Je ne pensais pas revenir à la Villa Arson à Nice. Nina a terminé en fin d’année dernière ses cinq ans d’études supérieures, et même si Caroline et moi nous avons une amie qui vit désormais à Nice, je n’envisageais pas d’y revenir et de revoir l’école. Comme ma fille y avait laissé des affaires au moment de partir vivre à Marseille, et qu’elle n’avait pas réussi à y retourner depuis son départ, je lui ai proposé de l’y accompagner à l’occasion de notre bref séjour à Marseille. En effet, avec Caroline, nous sommes venus travailler une semaine sur notre projet d’écriture Autour (devenu Nostos) pour lequel nous avions été accueillis l’été dernier en résidence à La Ciotat à l’invitation de La Marelle. À chaque fois que j’ai eu l’occasion de me rendre à la Villa Arson, j’ai filmé quelques séquences sur place, car c’est un lieu de création magnifique situé sur les hauteurs de Nice, à la fois école d’art et espace d’exposition, avec son architecture en béton et galets, son jardin aux arbres centenaires qui offre une vue incroyable sur toute la ville. À chaque fois que je postais des images de mon passage, le responsable de la bibliothèque me disait que j’aurais dû lui dire que je passais, nous aurions pu réaliser ensemble un entretien sous forme de podcast. Cette fois-ci, j’ai finalement devancé sa proposition, et nous avons enregistré un entretien autour de mon parcours.

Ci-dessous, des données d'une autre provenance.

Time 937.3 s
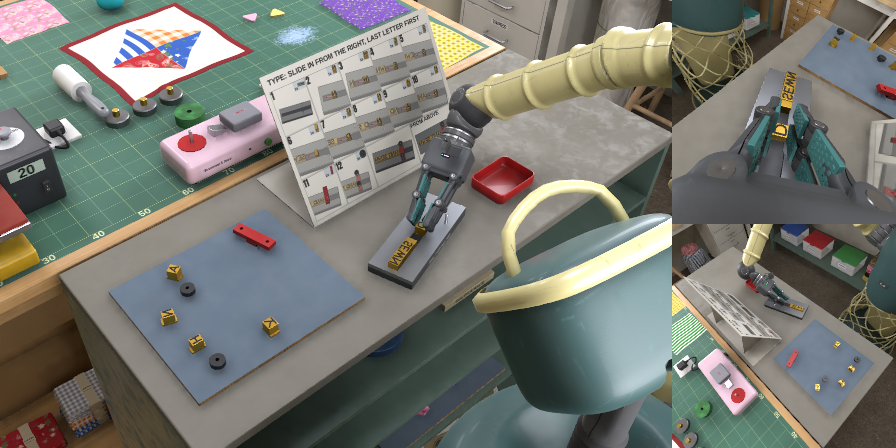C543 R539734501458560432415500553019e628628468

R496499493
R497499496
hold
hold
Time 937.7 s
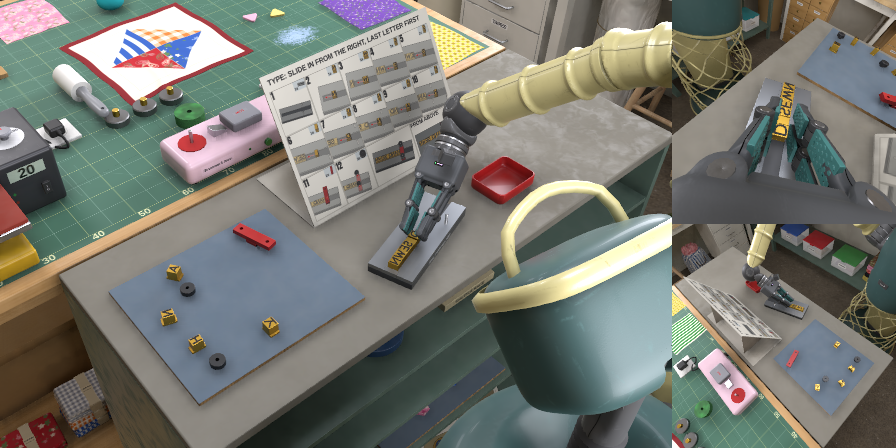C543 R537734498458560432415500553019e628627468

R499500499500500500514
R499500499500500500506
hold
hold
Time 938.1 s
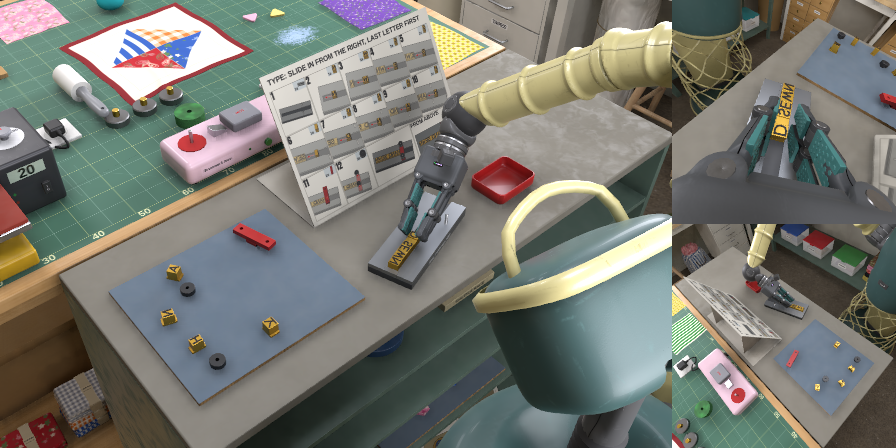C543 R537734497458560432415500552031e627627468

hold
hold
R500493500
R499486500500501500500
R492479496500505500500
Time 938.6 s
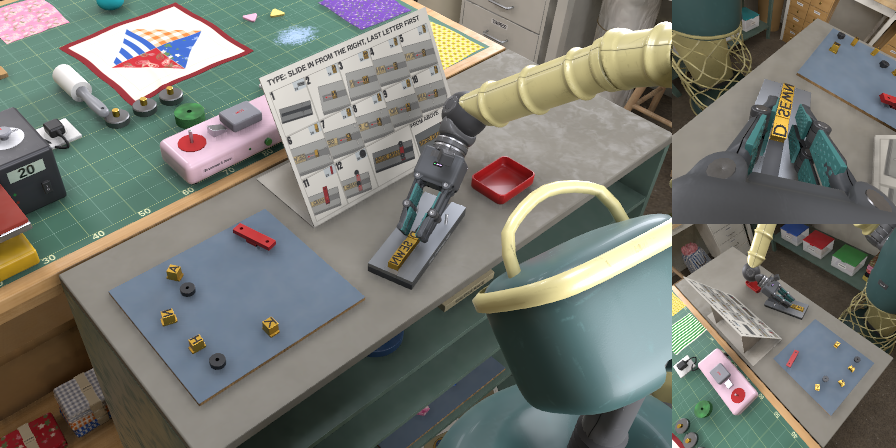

Quand on arrive à Marseille en train, on a l’impression que la gare tourne le dos à certains quartiers au profit d’une unique ouverture sur le centre-ville. La Belle de Mai est un ancien quartier ouvrier qui paraît abandonné depuis de longues années, même si les choses changent peu à peu. La veille, de retour de Nice, Caroline, Nina et moi, nous avions traversé rapidement les ruelles étroites du quartier, à bord d’un taxi, pour rapporter les affaires de Nina dans son appartement du boulevard Ricard. Dans notre trajet nocturne, nous avons été surpris par le nombre de personnes dehors à cette heure, marchant sur les trottoirs, traversant la route en pressant le pas, mangeant et buvant debout devant les cafés. C’était l’heure de la rupture du jeûne, la fin du ramadan toute proche. Le lendemain nous sommes repassés dans le quartier, marchant à travers les mêmes rues, cette fois presque désertes. Nina nous a conseillé d’emprunter la rue Levat. Au milieu de cette ruelle étroite qui serpente entre murets, maisons de ville et petits immeubles, un portail ouvre sur un ancien couvent reconverti depuis peu en lieu de création, de rencontres et de diffusion. On entre à l’intérieur, le jardin est immense. C’est une parenthèse dans la ville. Un moment suspendu. Une respiration.